The following statements use the HPSPLIT procedure to create a decision tree and an output file that contains SAS DATA step code for predicting the probability of default:
proc hpsplit data=sampsio.hmeq maxdepth=7 maxbranch=2; target BAD; input DELINQ DEROG JOB NINQ REASON / level=nom; input CLAGE CLNO DEBTINC LOAN MORTDUE VALUE YOJ / level=int; prune misc / N <= 10; partition fraction(validate=0.2); code file='hpsplhme-code.sas'; run;
The TARGET statement specifies the target variable, and the INPUT statements specify the input variables and their levels. The MAXDEPTH= option specifies the maximum depth of the tree to be grown, and the MAXBRANCH= option specifies the maximum number of children per node.
By default, the entropy metric is used to grow the tree. The PRUNE statement requests the misclassification rate metric for choosing a node to prune back to a leaf.
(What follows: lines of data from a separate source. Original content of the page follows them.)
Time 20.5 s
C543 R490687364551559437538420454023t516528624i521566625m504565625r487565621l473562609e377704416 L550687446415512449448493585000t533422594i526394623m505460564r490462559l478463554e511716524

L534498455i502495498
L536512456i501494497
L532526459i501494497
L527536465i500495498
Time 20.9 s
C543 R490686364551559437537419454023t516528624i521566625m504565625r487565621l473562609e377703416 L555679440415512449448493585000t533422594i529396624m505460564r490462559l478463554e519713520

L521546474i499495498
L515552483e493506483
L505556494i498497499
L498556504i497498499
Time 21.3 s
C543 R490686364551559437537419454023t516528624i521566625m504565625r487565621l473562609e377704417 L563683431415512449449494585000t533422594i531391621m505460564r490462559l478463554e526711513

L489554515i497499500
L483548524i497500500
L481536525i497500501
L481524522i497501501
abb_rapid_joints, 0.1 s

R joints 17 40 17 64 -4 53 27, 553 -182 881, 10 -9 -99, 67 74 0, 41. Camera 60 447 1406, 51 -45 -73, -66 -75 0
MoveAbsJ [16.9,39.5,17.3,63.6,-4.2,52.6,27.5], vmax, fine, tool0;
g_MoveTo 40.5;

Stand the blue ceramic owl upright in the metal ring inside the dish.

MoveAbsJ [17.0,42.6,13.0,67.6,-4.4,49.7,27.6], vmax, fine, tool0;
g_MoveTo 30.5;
The option N<=10 stops the pruning when the number of leaves is less than or equal to 10.
The PARTITION
statement specifies the probability (0.2) of randomly selecting a given observation in HMEQ for validation; the remaining observations are used for training.
The CODE
statement specifies a file named hpsplmhe-code.sas, to which SAS DATA step code for scoring is saved.
The following statements score the data in HMEQ and save the results in a SAS data set named SCORED.
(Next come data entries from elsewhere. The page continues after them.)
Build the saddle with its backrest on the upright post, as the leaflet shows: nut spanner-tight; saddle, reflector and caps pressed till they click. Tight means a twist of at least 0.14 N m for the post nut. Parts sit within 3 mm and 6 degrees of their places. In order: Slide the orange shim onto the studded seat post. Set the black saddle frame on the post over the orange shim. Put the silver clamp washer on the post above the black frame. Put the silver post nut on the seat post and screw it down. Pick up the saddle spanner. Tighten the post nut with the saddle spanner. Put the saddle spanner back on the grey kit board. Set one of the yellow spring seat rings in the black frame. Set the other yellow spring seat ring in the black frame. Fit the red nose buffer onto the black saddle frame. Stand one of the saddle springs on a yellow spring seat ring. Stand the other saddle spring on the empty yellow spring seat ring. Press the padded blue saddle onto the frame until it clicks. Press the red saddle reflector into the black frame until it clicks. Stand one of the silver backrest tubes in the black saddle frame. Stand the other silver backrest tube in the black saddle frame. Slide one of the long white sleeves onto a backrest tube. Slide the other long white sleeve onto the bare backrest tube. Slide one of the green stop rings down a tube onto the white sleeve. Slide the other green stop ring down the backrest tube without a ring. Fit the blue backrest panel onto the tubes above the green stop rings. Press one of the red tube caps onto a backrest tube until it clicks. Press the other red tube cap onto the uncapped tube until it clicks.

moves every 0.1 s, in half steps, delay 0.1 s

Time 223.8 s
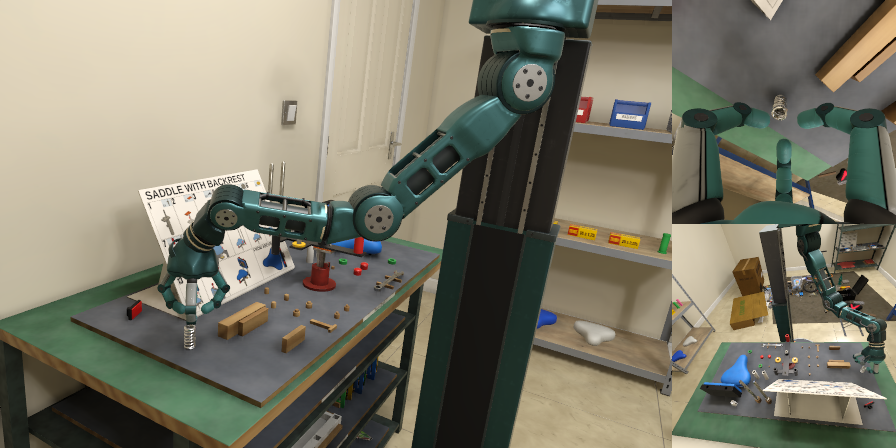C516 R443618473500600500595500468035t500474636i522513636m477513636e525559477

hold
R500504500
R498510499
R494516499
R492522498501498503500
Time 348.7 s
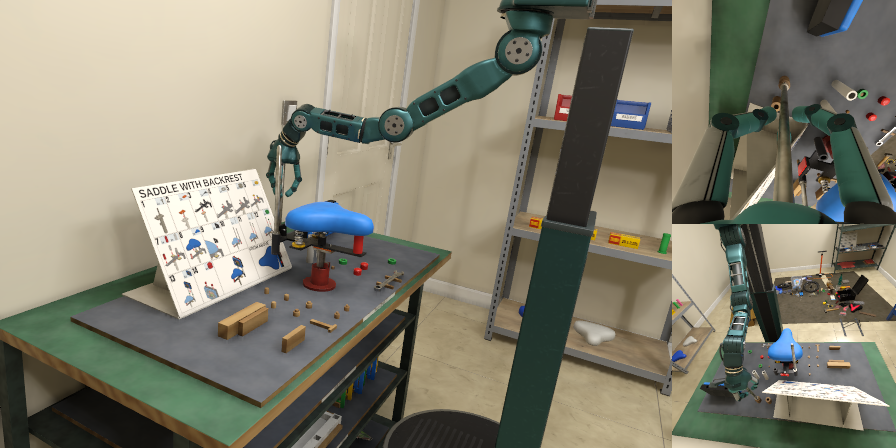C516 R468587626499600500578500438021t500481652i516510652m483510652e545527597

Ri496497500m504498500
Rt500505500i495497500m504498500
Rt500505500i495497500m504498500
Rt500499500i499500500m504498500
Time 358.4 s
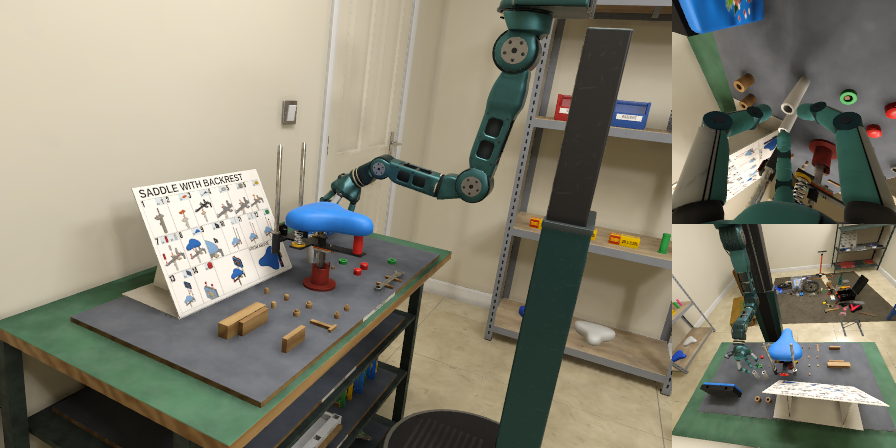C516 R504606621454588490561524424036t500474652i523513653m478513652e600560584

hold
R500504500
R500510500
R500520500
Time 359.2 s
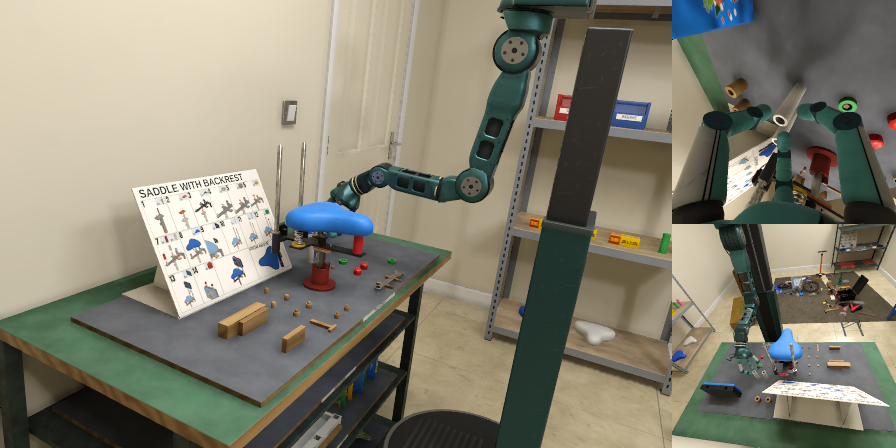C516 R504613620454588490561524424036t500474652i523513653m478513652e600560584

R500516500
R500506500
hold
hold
data scored; set sampsio.hmeq; %include 'hpsplhme-code.sas'; run;
A partial listing of SCORED is shown in Figure 15.2.
Figure 15.2: Partial Listing of the Scored HMEQ Data
| Obs | BAD | LOAN | MORTDUE | VALUE | REASON | JOB | YOJ | DEROG | DELINQ | CLAGE | NINQ | CLNO | DEBTINC | _NODE_ | _LEAF_ | _WARN_ | P_BAD1 | P_BAD0 | V_BAD1 | V_BAD0 |
|---|---|---|---|---|---|---|---|---|---|---|---|---|---|---|---|---|---|---|---|---|
| 1 | 1 | 1100 | 25860 | 39025 | HomeImp | Other | 10.5 | 0 | 0 | 94.367 | 1 | 9 | . | 9 | 2 | 0.18923 | 0.81077 | 0.16996 | 0.83004 | |
| 2 | 1 | 1300 | 70053 | 68400 | HomeImp | Other | 7.0 | 0 | 2 | 121.833 | 0 | 14 | . | 14 | 6 | 0.30818 | 0.69182 | 0.28750 | 0.71250 | |
| 3 | 1 | 1500 | 13500 | 16700 | HomeImp | Other | 4.0 | 0 | 0 | 149.467 | 1 | 10 | . | 9 | 2 | 0.18923 | 0.81077 | 0.16996 | 0.83004 | |
| 4 | 1 | 1500 | . | . | . | . | . | . | . | . | . | 9 | 2 | 0.18923 | 0.81077 | 0.16996 | 0.83004 | |||
| 5 | 0 | 1700 | 97800 | 112000 | HomeImp | Office | 3.0 | 0 | 0 | 93.333 | 0 | 14 | . | 9 | 2 | 0.18923 | 0.81077 | 0.16996 | 0.83004 | |
| 6 | 1 | 1700 | 30548 | 40320 | HomeImp | Other | 9.0 | 0 | 0 | 101.466 | 1 | 8 | 37.1136 | 9 | 2 | 0.18923 | 0.81077 | 0.16996 | 0.83004 | |
| 7 | 1 | 1800 | 48649 | 57037 | HomeImp | Other | 5.0 | 3 | 2 | 77.100 | 1 | 17 | . | 13 | 5 | 0.58125 | 0.41875 | 0.60784 | 0.39216 | |
| 8 | 1 | 1800 | 28502 | 43034 | HomeImp | Other | 11.0 | 0 | 0 | 88.766 | 0 | 8 | 36.8849 | 9 | 2 | 0.18923 | 0.81077 | 0.16996 | 0.83004 | |
| 9 | 1 | 2000 | 32700 | 46740 | HomeImp | Other | 3.0 | 0 | 2 | 216.933 | 1 | 12 | . | 14 | 6 | 0.30818 | 0.69182 | 0.28750 | 0.71250 | |
| 10 | 1 | 2000 | . | 62250 | HomeImp | Sales | 16.0 | 0 | 0 | 115.800 | 0 | 13 | . | 9 | 2 | 0.18923 | 0.81077 | 0.16996 | 0.83004 |
The data set contains the original variables and new variables that are created by the score statements. The variable P_BAD1 is the proportion of training observations at this leaf that have BAD=1, and this variable can be interpreted as the probability of default. The variable V_BAD1 is the proportion of validation observations at this leaf that have BAD=1. The other new variables are described in the section Outputs
The preceding statements can be used to score new data by including the new data set in place of HMEQ. The new data set must contain the same variables as the data that are used to build the tree model.